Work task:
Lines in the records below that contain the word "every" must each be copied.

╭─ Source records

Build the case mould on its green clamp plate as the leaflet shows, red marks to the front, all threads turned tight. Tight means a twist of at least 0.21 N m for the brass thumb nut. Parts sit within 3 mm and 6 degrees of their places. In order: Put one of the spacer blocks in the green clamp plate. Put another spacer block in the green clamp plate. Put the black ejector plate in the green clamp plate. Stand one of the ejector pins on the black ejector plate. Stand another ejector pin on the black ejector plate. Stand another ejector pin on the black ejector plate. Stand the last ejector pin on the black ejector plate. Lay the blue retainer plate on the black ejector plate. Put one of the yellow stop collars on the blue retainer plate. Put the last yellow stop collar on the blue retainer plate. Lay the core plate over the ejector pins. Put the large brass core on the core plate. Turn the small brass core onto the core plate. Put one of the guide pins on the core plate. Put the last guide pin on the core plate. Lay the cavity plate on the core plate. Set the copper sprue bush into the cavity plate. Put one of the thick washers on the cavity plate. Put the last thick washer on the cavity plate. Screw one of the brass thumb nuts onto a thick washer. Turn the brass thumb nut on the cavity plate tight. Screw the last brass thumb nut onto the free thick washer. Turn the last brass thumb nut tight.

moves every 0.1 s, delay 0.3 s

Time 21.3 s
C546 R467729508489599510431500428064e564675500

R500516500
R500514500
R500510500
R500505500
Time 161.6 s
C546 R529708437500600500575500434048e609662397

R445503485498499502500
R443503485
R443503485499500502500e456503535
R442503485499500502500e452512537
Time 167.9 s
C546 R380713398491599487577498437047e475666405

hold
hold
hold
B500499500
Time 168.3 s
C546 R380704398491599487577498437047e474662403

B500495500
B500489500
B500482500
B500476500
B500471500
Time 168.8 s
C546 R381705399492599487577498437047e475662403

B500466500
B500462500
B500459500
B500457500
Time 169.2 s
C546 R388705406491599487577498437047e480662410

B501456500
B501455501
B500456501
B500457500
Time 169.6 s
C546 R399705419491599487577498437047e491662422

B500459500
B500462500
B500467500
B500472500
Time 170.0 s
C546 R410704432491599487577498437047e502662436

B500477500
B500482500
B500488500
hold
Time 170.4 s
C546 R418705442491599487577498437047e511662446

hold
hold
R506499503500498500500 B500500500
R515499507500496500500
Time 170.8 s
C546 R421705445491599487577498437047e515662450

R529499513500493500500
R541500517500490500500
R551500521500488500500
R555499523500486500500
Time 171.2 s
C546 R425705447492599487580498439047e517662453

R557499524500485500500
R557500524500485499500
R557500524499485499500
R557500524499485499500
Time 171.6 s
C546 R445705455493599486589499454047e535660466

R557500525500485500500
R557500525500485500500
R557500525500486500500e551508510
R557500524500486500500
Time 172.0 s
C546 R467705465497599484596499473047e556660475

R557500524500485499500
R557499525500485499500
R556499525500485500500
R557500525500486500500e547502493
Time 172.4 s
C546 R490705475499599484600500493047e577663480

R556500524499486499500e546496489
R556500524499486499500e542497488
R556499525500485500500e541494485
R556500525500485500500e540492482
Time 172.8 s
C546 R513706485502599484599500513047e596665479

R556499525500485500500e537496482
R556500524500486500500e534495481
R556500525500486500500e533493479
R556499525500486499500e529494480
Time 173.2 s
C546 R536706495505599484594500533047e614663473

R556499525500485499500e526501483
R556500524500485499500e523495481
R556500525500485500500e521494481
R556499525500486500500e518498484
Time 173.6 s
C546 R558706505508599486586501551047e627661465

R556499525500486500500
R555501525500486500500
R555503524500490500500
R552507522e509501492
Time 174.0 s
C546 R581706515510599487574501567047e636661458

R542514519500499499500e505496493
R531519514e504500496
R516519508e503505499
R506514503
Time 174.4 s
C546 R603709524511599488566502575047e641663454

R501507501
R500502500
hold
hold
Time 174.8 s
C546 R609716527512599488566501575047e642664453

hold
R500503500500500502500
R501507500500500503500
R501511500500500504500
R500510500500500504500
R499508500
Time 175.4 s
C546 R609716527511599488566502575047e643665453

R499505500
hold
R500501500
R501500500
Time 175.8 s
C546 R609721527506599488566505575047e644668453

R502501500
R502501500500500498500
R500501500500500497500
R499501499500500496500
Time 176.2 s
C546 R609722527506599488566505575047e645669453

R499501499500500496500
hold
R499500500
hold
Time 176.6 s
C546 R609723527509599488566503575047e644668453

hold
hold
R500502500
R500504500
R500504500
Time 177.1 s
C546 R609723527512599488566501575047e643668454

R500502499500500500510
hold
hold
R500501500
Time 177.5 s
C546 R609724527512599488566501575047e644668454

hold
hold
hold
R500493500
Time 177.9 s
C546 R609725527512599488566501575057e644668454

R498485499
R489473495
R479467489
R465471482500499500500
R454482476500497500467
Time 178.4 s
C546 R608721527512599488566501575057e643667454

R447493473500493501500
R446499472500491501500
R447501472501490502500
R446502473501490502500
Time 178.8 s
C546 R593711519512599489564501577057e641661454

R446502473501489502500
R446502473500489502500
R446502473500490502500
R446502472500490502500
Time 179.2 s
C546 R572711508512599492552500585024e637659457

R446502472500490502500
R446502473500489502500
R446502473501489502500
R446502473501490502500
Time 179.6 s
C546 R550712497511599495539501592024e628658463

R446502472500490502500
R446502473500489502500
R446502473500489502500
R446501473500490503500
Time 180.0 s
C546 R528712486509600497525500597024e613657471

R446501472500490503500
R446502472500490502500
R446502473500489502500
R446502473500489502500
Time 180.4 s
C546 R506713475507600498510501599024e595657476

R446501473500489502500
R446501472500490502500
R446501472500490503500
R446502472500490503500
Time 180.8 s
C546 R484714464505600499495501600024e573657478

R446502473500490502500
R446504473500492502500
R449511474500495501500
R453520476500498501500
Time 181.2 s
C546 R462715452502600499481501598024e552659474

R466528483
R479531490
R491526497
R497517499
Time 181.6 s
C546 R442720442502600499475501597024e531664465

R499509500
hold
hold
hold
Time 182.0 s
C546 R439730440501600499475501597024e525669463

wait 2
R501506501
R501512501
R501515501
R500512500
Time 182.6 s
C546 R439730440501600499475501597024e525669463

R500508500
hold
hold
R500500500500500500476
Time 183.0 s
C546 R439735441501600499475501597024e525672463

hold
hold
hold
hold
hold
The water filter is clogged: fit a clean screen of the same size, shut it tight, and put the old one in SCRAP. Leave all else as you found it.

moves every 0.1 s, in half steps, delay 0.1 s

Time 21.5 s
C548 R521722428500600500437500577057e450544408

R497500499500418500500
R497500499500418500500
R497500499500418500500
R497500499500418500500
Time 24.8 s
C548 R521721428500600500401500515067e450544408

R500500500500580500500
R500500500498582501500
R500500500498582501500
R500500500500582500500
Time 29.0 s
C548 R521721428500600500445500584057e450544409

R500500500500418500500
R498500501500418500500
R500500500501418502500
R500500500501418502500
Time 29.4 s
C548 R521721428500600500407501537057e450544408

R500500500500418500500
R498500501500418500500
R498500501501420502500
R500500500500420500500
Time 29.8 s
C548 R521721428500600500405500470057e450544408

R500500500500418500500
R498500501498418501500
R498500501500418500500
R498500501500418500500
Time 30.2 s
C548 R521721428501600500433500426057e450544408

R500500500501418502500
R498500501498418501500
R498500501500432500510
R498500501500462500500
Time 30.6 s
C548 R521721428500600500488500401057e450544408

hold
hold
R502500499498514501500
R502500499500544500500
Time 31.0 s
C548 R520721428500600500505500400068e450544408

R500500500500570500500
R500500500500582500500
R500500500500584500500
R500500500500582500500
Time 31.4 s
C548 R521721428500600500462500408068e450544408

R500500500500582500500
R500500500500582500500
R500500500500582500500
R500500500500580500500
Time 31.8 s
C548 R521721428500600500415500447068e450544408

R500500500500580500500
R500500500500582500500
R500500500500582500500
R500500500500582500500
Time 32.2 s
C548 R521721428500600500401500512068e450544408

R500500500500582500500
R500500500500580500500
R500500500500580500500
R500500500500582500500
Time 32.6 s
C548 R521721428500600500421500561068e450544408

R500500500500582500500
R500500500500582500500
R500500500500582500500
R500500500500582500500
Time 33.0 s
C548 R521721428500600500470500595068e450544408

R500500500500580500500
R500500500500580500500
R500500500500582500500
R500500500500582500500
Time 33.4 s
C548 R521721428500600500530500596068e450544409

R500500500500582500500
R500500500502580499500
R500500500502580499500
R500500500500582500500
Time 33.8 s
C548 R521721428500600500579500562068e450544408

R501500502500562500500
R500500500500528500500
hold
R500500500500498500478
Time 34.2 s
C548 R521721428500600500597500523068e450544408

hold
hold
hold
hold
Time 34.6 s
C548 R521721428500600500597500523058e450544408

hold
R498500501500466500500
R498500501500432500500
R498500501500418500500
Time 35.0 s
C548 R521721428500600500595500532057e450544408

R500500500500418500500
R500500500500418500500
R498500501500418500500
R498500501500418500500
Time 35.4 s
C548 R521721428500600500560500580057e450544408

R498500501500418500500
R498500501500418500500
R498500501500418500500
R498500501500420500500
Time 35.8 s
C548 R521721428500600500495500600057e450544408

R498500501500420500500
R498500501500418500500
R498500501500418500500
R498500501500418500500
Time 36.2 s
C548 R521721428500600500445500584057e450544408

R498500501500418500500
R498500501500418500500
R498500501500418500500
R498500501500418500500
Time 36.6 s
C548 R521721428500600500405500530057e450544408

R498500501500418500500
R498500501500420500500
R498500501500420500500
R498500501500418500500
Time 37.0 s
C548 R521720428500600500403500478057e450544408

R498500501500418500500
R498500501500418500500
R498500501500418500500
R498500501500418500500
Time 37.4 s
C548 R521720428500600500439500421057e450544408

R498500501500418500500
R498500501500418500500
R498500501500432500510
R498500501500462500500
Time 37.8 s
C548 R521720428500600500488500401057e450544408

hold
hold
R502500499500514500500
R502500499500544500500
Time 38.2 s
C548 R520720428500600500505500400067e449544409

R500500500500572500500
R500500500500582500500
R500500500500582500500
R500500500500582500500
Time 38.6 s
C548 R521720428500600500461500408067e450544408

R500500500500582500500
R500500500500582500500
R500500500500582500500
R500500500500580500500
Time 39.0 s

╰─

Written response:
moves every 0.1 s, delay 0.3 s
moves every 0.1 s, in half steps, delay 0.1 s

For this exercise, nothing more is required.